23 March 2012

PERSAHABATAN DAN KEEGOISAN

Source Image : Google
Sahabat...muncul kata itu dari seorang insan. Apakah arti dari kata tersebut ?
mungkin sahabat seseorang yang selalu traktir makan, bisa bercanda gurau dan banyak lagi. Tapi sebenarnya sahabat itu sendiri memiliki banyak perspektif. seseorang mengatakan seperti itu belum tentu bagi orang lain akan memiliki pemikiran yang sama. Jadi mengenai arti sahabat bisa dijawab sesuai setiap hati insan. Maka dari sahabat muncul sebuah ikatan yaitu Persahabatan. Jadi berbahagia bagi insan yang memiliki sahabat dan menjaga baik persahabatan tersebut. Karena hanya sahabat lah tempat engkau berbagi kelu kesah dan kebahagiaan dikala jauh dari orang yang dicintai dan keluarga. Genggam dan ikat lah tali persahabatan jangan sampai terpisah.

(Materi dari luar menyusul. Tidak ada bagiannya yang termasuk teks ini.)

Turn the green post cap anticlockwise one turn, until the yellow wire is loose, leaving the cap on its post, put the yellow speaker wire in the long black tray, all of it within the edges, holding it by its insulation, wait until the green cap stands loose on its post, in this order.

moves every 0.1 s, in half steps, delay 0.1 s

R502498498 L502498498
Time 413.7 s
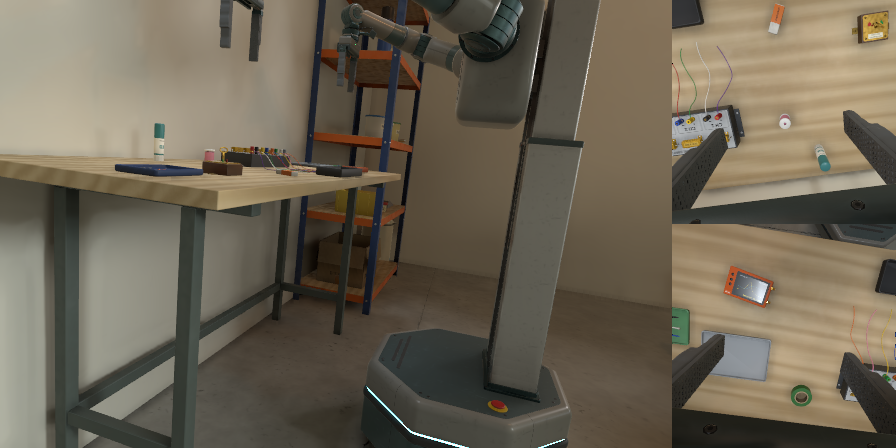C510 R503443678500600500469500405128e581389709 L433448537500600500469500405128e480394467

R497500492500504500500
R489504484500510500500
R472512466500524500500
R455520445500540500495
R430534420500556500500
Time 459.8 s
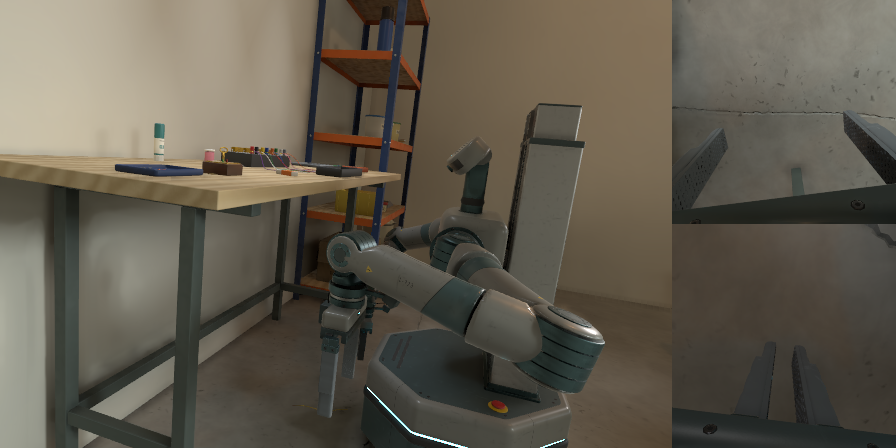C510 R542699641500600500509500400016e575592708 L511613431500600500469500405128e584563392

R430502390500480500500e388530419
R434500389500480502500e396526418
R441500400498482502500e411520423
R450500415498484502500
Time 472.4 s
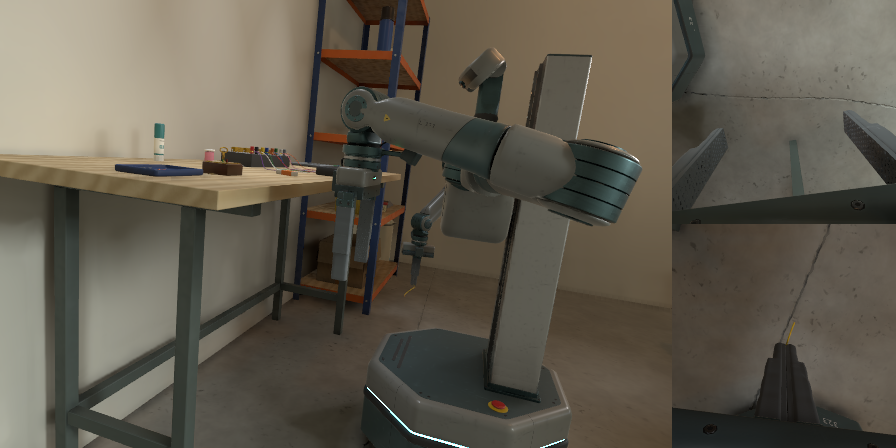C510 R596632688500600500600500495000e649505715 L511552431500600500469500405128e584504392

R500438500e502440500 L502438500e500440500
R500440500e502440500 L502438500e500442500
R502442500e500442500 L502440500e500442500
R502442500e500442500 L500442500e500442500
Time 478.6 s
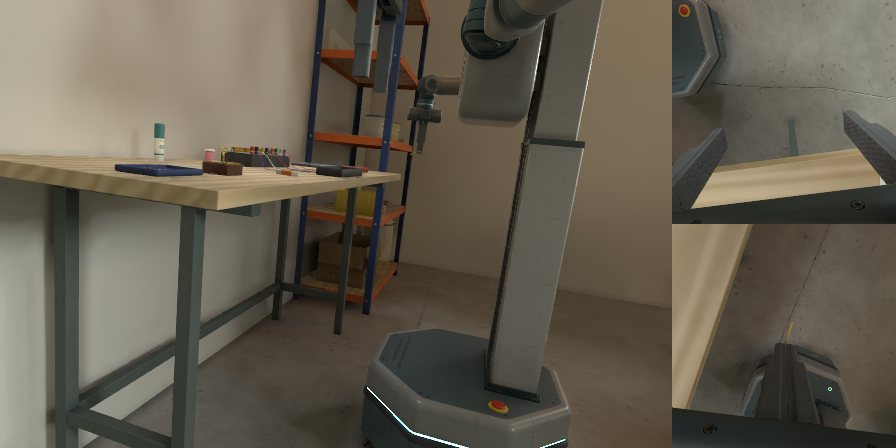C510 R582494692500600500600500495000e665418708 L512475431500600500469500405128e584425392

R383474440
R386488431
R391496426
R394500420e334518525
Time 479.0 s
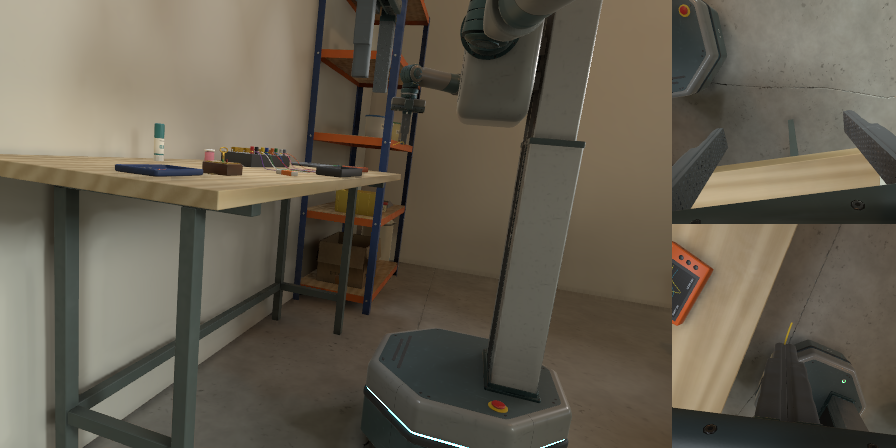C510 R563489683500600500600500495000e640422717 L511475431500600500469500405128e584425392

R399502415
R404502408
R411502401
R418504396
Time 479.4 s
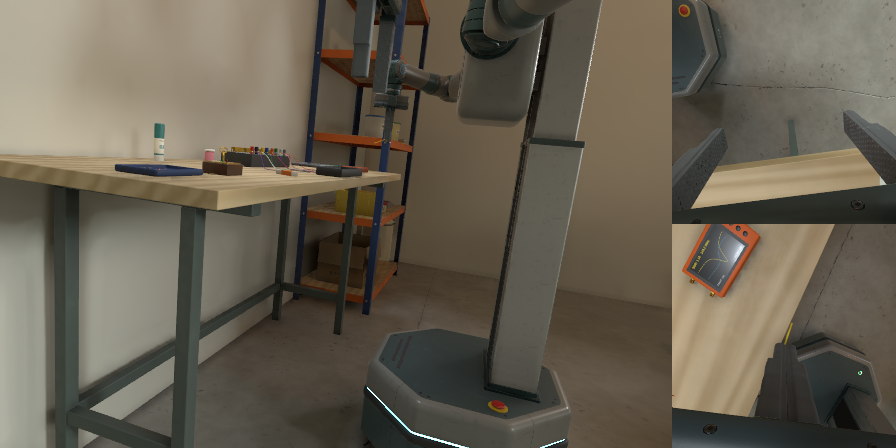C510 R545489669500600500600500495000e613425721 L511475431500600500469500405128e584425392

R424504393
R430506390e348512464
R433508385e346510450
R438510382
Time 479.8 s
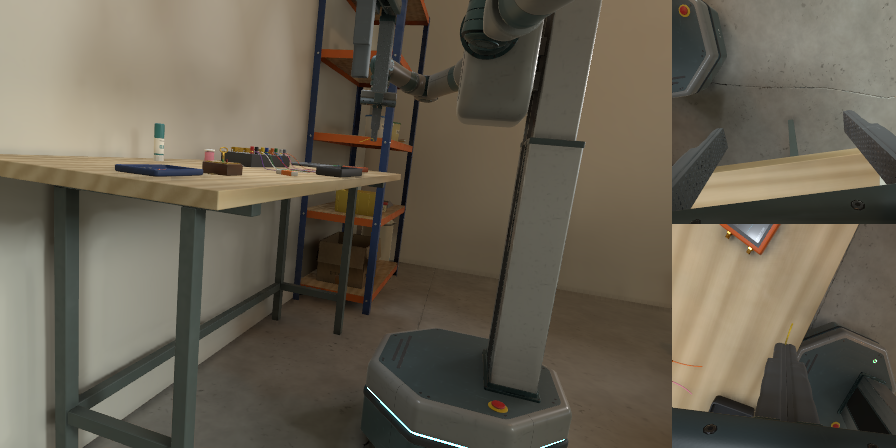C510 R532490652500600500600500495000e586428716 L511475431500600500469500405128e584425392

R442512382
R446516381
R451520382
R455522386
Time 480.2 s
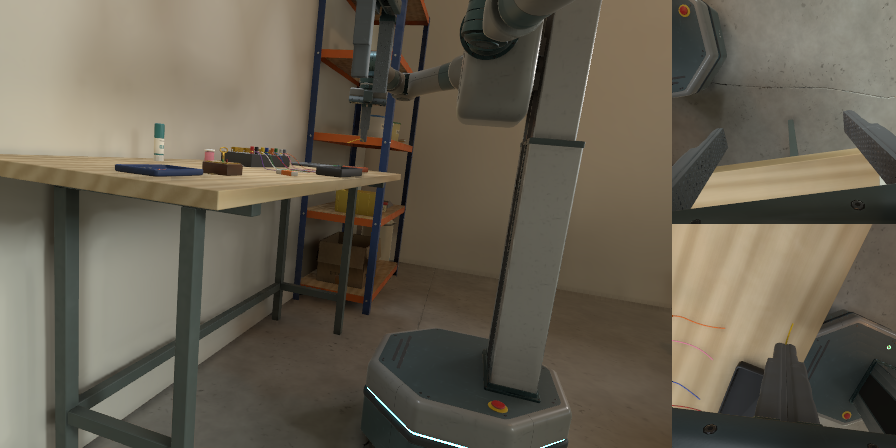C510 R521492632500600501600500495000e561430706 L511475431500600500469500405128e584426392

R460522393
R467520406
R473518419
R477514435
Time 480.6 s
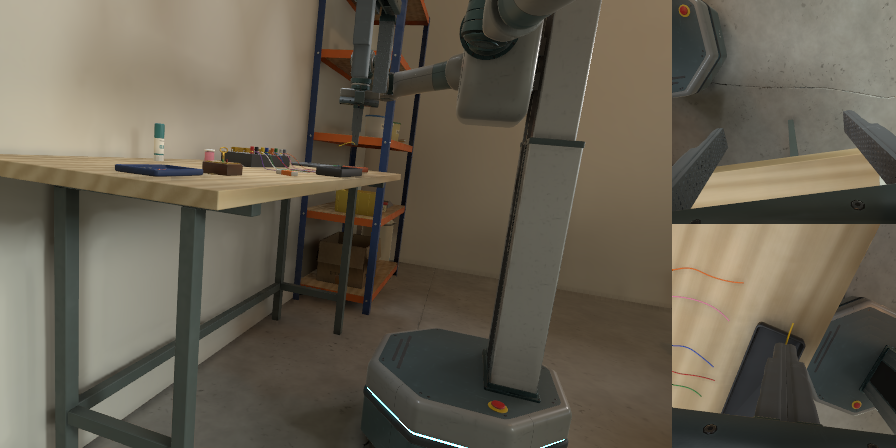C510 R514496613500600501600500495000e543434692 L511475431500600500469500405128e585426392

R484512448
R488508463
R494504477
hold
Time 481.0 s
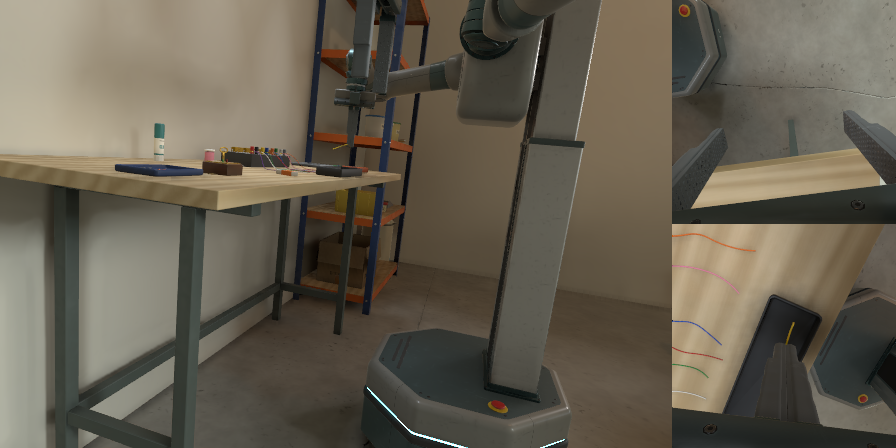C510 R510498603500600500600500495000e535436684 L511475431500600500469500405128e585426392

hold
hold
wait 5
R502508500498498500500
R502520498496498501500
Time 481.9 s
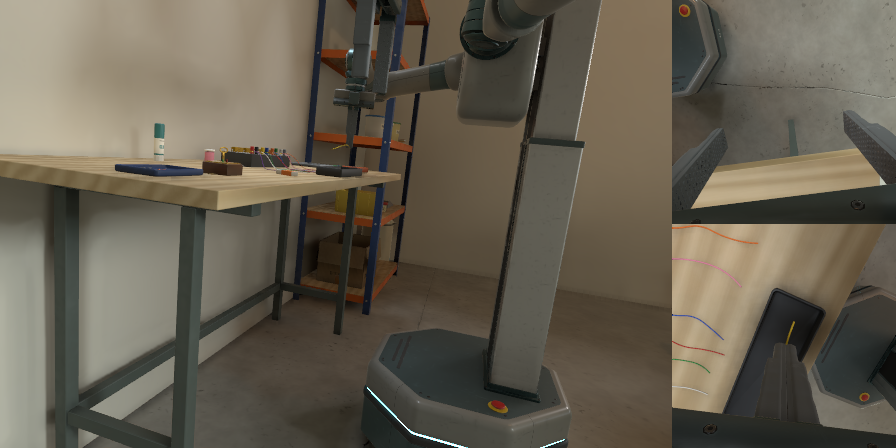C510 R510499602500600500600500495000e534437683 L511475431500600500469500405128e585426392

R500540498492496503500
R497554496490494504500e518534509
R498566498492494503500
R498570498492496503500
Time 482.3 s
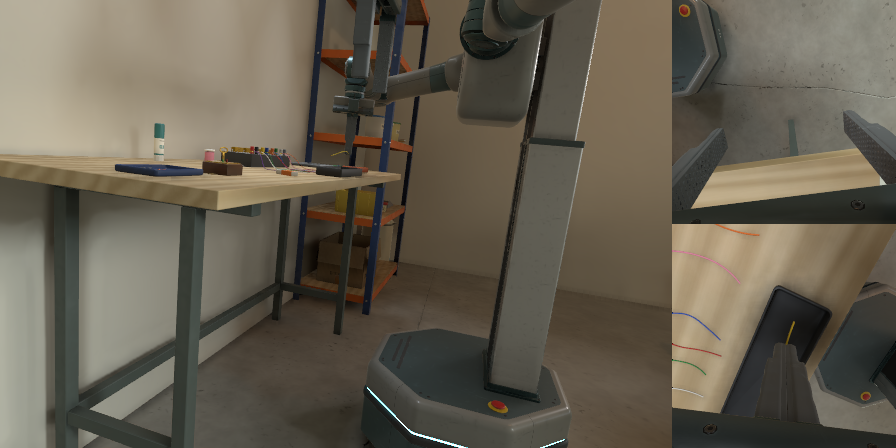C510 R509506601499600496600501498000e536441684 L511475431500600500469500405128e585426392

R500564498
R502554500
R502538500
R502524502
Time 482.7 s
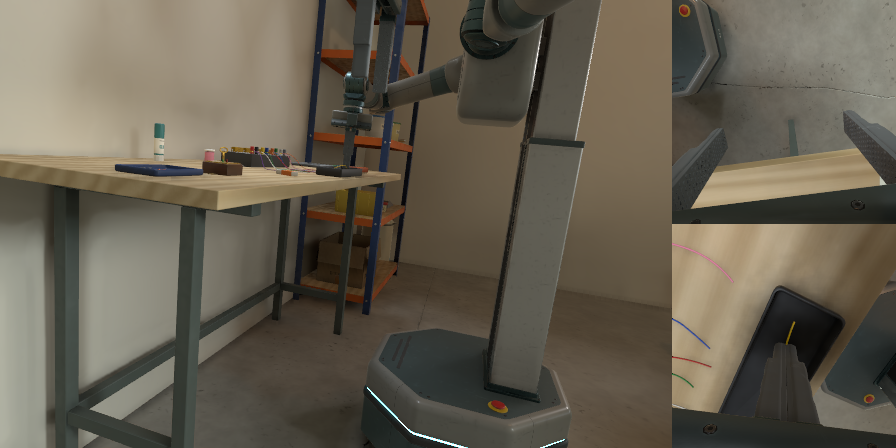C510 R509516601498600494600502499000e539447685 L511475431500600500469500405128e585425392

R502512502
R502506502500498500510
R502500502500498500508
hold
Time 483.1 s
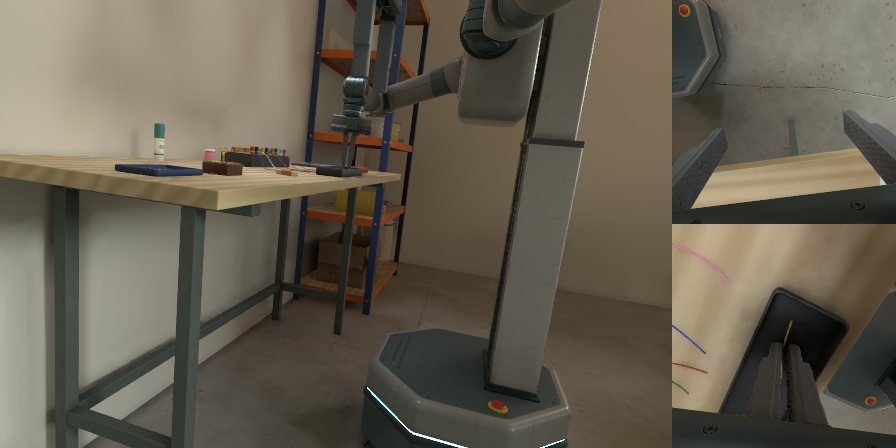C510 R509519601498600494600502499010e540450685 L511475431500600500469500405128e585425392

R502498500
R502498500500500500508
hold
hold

Tapi didalam sebuah persahabatan tidak lah lengkap dan indah tanpa ada sebuah keegoisan setiap insan. Hal itu tidak bisa dihindar atau munafik, bahkan egois lah yang membuat dan menjaga persahabatan tersebut. Karena tidak lah mungkin tanpa sebuah keegoisan tersebut terbentuk sebuah sahabat dan persahabatan yang saling memahami dan  mengerti tentang setiap pribadi insan yang ada. Sehingga keegoisan dalam persahabatan membuat insan harus mengerti dan memahami dari sahabatnya dan persahabatan akan seperti apa. Dari situ mulai timbul saling mempelajari perilaku dan sifat setiap insan.
Tapi bukan berarti dengan begitu keegoisan diharuskan didalam sebuah persahabatan ? Tidak, keegoisan harus direndam didalam persahabatan, tetapi kadang kala didalam persahabatan selalu timbul yang namanya keegoisan, dan hal itu tidak bisa munafik lagi. Tetapi dari persahabatan mulai belajar bagaimana menepis semua keegoisan-keegoisan yang ada. Justru dengan persahabatan bisa saling belajar kedewasaan karena akan saling merasakan dan mengalami langsung.
Maka berbahagia bagi insan yang bisa menghilangkan keegoisan didalam persahabatan, karena sebenarnya didalam persahabatan keegoisan merupakan cobaan dan tantangan setiap insan, bagaimana harus menghadapi dan menanggapi semua keegoisan masing-masing agar bisa mencapai sebuah persahabatan yang sejati tanpa kehadiran keegoisan dan indivualisme, justru kebersamaan dan kepercayaan yang muncul didalam hati setiap insan.